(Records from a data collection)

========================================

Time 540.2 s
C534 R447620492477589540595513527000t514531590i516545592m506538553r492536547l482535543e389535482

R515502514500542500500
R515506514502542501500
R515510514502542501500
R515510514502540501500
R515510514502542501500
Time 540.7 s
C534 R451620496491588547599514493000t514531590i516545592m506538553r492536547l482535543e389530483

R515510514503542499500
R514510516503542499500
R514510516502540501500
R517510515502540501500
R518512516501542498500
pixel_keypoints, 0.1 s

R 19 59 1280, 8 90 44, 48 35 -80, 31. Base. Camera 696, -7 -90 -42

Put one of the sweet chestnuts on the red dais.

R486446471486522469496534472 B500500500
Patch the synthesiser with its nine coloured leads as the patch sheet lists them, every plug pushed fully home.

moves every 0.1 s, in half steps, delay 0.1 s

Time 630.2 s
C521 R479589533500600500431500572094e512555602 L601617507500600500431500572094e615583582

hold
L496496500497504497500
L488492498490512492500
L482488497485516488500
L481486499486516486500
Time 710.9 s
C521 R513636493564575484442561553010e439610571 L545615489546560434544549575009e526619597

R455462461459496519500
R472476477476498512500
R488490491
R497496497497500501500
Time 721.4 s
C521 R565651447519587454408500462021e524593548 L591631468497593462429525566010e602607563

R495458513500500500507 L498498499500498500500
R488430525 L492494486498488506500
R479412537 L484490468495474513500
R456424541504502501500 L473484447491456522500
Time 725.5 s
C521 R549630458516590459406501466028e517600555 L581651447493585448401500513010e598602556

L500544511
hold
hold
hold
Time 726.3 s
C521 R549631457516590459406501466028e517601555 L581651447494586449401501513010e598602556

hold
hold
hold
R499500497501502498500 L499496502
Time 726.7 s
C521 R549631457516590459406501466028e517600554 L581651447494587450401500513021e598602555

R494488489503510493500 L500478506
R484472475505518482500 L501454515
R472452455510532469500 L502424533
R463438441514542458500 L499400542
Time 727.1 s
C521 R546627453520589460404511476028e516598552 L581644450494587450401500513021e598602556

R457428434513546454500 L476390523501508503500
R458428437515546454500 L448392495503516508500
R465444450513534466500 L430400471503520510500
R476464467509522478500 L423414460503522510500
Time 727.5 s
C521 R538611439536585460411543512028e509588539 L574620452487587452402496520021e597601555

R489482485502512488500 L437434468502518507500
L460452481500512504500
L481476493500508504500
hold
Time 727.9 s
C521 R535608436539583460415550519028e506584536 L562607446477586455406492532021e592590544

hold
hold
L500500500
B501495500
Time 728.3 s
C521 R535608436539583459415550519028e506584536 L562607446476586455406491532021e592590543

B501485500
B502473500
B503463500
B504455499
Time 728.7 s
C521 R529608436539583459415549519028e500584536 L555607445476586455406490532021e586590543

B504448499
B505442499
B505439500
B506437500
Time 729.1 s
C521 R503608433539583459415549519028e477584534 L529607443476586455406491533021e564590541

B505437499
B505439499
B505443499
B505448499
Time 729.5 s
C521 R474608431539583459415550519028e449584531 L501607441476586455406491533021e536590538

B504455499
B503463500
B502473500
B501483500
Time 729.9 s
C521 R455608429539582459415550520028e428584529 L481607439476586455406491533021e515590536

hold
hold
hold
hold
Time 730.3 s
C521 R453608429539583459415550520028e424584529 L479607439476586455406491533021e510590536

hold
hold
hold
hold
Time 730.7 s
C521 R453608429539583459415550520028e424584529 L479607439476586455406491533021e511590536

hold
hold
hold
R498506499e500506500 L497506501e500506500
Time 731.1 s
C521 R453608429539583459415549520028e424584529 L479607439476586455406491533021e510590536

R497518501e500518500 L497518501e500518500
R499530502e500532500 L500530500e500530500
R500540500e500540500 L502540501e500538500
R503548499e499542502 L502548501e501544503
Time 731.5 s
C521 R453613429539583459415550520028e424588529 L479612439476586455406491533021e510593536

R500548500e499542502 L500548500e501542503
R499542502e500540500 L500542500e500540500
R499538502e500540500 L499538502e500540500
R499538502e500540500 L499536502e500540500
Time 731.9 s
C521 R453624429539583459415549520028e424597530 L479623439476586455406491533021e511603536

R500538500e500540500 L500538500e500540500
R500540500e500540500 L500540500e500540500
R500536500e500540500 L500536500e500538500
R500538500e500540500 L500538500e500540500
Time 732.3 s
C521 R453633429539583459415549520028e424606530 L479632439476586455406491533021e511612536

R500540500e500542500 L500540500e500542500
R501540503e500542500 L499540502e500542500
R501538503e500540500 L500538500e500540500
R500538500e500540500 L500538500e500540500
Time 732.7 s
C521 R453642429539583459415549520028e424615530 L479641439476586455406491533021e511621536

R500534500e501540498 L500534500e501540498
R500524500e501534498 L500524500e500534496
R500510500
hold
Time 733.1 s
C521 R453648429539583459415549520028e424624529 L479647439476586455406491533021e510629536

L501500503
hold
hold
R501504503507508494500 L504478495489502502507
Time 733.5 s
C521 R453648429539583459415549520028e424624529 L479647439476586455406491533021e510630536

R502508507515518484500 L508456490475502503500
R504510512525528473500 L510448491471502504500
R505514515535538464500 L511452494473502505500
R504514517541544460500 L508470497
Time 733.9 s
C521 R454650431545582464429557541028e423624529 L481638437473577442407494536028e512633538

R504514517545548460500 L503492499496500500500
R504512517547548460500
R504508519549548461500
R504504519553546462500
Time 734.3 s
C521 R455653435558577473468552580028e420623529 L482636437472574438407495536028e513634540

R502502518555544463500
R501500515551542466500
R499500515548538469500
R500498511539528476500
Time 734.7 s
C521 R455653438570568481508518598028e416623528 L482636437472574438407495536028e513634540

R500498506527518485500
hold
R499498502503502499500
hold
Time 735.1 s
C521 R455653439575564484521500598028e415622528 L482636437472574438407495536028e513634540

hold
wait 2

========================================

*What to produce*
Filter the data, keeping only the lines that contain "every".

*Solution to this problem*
Patch the synthesiser with its nine coloured leads as the patch sheet lists them, every plug pushed fully home.
moves every 0.1 s, in half steps, delay 0.1 s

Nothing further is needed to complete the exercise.